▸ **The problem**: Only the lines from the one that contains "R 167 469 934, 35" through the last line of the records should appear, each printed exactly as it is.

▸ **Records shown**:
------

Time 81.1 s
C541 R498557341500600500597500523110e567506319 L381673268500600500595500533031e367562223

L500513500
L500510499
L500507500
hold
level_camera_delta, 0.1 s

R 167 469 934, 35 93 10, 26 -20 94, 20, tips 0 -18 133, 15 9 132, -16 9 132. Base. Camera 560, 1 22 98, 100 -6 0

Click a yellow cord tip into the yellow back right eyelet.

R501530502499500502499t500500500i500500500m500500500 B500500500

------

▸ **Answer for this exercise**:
R 167 469 934, 35 93 10, 26 -20 94, 20, tips 0 -18 133, 15 9 132, -16 9 132. Base. Camera 560, 1 22 98, 100 -6 0

Click a yellow cord tip into the yellow back right eyelet.

R501530502499500502499t500500500i500500500m500500500 B500500500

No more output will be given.